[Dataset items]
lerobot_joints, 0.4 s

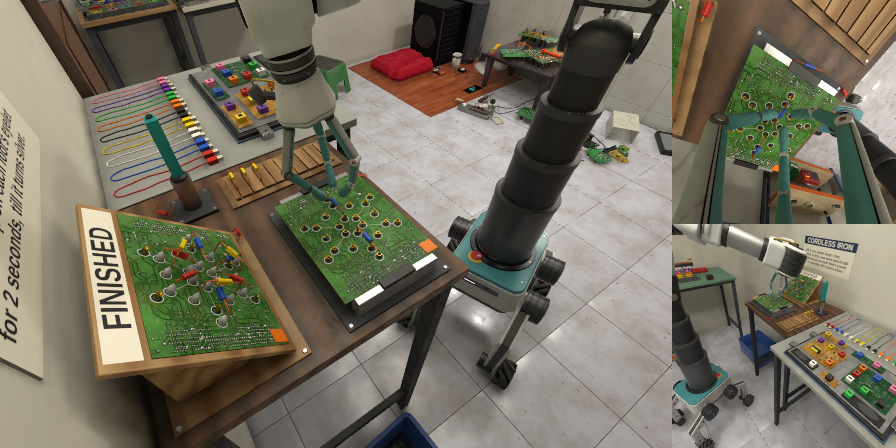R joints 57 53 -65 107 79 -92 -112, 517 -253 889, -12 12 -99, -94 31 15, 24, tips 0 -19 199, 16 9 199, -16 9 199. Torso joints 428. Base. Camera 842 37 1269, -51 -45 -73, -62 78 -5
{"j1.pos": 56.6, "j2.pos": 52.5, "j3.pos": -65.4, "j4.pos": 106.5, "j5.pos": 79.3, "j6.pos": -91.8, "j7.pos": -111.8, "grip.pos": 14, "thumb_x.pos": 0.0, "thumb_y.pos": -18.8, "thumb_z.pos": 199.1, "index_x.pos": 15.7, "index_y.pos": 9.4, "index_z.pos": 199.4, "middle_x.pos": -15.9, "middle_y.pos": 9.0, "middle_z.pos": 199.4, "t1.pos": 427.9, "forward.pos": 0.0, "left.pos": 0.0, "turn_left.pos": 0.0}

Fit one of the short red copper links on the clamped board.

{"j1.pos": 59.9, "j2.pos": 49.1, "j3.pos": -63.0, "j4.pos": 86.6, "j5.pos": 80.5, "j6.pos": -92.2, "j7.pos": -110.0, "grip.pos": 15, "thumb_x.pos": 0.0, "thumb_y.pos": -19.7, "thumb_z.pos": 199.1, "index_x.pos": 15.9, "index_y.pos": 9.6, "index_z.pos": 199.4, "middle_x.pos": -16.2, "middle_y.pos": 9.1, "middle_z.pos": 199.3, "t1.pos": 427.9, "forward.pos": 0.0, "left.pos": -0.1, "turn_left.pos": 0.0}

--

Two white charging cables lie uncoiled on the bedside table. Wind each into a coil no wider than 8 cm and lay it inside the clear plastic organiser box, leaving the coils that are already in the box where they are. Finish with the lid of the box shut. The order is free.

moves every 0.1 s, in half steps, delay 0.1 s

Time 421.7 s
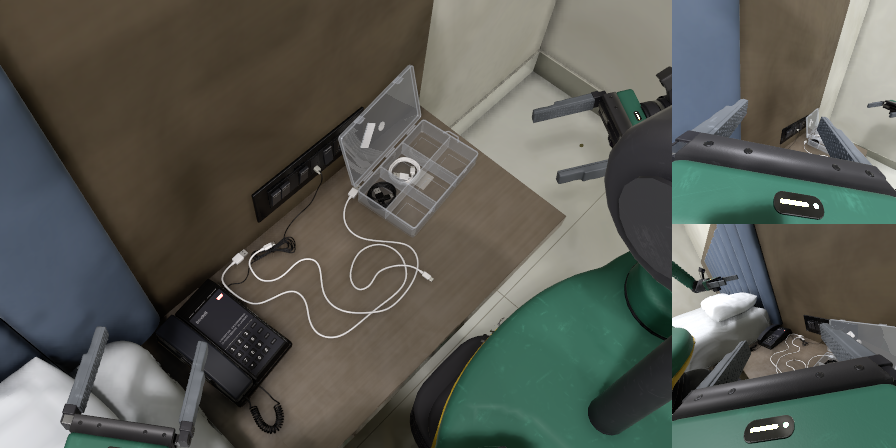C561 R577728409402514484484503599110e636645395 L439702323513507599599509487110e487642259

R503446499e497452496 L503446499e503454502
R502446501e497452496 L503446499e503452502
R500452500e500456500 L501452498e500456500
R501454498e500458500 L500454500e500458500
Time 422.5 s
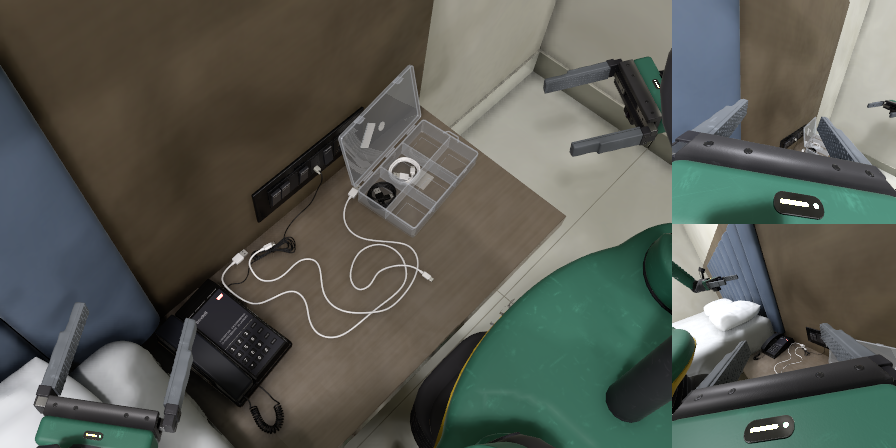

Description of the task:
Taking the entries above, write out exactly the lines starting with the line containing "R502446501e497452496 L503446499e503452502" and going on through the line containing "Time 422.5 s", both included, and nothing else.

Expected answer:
R502446501e497452496 L503446499e503452502
R500452500e500456500 L501452498e500456500
R501454498e500458500 L500454500e500458500
Time 422.5 s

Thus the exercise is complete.